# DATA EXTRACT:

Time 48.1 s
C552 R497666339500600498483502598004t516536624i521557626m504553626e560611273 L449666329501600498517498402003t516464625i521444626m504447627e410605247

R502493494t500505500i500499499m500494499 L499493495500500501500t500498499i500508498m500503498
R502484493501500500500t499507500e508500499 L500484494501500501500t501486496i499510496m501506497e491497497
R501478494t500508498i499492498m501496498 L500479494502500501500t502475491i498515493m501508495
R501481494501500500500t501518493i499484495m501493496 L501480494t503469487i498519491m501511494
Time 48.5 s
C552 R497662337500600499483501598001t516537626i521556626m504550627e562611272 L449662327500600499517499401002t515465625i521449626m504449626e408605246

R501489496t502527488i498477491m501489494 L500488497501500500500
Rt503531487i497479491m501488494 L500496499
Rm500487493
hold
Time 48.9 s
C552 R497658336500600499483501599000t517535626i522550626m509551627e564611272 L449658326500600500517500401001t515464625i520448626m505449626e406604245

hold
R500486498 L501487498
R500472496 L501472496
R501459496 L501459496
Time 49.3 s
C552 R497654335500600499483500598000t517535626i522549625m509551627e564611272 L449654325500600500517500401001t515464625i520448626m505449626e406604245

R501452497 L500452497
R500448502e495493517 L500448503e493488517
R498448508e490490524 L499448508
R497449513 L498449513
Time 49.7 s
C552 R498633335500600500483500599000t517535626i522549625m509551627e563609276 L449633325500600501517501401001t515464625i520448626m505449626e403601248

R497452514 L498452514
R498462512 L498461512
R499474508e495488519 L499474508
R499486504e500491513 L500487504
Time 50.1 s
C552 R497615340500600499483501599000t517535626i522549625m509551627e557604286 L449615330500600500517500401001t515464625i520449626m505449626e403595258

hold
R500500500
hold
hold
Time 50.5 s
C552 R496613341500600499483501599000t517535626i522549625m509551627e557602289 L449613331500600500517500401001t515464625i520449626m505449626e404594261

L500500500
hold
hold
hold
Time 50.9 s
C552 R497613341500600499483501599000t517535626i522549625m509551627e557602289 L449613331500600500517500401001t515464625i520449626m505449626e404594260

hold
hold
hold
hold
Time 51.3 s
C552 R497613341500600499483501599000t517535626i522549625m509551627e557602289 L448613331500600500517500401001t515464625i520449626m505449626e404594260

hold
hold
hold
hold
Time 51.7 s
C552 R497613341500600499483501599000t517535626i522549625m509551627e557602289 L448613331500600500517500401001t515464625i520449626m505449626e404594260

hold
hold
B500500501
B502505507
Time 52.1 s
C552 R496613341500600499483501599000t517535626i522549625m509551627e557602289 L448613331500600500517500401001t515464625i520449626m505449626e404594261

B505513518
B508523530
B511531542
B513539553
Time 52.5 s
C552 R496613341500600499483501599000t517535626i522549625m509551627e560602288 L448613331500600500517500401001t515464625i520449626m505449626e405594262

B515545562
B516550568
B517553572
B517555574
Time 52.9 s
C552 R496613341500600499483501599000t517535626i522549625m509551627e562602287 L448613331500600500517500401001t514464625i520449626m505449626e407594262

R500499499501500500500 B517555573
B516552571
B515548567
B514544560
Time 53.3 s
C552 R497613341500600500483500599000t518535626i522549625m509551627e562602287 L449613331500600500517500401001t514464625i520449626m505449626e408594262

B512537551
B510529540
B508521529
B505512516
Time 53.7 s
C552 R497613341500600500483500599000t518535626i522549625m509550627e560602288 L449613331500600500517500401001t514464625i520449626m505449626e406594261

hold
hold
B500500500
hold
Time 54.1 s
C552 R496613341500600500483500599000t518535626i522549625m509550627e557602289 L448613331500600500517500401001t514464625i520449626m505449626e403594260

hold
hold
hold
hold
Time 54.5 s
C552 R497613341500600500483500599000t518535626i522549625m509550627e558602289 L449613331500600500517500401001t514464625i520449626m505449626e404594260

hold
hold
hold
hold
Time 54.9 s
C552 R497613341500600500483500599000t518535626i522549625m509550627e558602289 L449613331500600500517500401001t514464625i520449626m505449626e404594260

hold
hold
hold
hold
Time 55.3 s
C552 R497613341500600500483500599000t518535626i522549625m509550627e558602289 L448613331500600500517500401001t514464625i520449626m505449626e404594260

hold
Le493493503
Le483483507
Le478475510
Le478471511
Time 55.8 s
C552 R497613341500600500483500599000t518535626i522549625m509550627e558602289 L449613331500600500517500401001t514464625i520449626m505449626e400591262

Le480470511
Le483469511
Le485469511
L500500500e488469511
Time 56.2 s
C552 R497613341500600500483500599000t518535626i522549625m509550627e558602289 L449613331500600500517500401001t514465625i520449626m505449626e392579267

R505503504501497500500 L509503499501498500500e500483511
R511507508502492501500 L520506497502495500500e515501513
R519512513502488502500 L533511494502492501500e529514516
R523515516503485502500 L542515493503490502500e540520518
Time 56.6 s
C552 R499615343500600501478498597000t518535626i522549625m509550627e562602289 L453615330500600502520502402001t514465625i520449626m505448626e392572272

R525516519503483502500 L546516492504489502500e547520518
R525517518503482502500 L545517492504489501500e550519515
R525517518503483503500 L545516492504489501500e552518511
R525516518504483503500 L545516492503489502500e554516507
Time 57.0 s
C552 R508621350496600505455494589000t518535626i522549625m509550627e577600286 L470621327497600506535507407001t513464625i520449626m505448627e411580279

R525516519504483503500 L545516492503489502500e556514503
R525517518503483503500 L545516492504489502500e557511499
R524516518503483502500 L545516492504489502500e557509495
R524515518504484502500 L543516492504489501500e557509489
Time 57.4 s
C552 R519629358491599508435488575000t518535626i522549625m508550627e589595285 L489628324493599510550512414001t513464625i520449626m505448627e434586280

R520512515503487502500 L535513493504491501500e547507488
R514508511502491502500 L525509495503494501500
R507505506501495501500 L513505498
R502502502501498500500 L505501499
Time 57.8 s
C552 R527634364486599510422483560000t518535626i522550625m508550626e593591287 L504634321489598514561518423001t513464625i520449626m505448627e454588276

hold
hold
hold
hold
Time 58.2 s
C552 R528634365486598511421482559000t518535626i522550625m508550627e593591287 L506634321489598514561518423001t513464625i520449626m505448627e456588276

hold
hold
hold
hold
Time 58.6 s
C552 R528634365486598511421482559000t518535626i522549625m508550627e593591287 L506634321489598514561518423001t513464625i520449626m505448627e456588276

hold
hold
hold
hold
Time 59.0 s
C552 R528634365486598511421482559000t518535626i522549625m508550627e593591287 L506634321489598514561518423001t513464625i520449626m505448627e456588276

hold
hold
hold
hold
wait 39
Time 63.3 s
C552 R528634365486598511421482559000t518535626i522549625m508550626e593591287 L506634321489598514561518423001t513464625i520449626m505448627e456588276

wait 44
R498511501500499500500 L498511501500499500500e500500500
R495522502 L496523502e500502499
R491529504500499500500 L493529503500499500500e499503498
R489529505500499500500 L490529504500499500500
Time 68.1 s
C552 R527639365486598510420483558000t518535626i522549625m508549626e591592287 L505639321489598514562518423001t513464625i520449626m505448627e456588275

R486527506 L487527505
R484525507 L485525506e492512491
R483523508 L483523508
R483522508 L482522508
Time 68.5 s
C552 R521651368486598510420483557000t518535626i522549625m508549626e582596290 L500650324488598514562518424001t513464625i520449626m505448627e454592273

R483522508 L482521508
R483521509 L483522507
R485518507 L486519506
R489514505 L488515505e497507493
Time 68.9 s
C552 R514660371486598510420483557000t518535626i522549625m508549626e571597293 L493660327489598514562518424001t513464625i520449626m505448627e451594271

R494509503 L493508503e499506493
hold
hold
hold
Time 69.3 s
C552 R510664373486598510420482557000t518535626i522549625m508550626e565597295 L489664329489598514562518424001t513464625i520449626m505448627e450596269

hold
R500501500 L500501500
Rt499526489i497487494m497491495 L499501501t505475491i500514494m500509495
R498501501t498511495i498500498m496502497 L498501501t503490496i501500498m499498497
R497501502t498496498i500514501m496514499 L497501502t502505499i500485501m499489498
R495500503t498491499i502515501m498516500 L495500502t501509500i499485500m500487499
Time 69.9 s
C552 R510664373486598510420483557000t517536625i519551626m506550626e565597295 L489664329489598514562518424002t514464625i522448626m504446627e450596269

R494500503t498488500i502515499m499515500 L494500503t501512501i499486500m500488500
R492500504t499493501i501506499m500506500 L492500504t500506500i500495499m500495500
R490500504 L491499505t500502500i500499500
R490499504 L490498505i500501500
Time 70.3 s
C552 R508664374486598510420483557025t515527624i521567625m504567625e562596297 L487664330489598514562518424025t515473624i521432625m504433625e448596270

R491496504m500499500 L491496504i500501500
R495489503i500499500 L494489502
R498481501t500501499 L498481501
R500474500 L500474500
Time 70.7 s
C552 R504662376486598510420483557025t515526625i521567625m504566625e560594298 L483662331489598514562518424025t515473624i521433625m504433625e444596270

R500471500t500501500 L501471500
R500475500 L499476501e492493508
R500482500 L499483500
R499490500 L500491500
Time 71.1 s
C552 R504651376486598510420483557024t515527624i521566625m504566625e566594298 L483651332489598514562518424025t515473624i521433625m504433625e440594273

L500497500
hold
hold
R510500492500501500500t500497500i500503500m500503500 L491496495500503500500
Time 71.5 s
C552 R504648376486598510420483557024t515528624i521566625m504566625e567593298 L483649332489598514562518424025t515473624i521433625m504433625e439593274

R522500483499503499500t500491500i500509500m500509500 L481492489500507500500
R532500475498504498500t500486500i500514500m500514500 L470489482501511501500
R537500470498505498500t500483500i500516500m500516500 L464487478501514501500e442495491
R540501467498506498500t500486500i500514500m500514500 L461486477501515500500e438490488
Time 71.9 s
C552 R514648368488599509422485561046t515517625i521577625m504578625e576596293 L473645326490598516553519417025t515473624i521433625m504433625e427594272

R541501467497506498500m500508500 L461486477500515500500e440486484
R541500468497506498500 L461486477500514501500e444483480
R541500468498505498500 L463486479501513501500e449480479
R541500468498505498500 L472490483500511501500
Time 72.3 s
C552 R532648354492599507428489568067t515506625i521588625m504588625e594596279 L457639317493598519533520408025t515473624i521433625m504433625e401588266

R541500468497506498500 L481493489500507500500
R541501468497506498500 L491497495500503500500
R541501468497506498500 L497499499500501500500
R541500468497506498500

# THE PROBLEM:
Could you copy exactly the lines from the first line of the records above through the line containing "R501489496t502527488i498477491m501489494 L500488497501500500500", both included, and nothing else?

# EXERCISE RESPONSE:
Time 48.1 s
C552 R497666339500600498483502598004t516536624i521557626m504553626e560611273 L449666329501600498517498402003t516464625i521444626m504447627e410605247

R502493494t500505500i500499499m500494499 L499493495500500501500t500498499i500508498m500503498
R502484493501500500500t499507500e508500499 L500484494501500501500t501486496i499510496m501506497e491497497
R501478494t500508498i499492498m501496498 L500479494502500501500t502475491i498515493m501508495
R501481494501500500500t501518493i499484495m501493496 L501480494t503469487i498519491m501511494
Time 48.5 s
C552 R497662337500600499483501598001t516537626i521556626m504550627e562611272 L449662327500600499517499401002t515465625i521449626m504449626e408605246

R501489496t502527488i498477491m501489494 L500488497501500500500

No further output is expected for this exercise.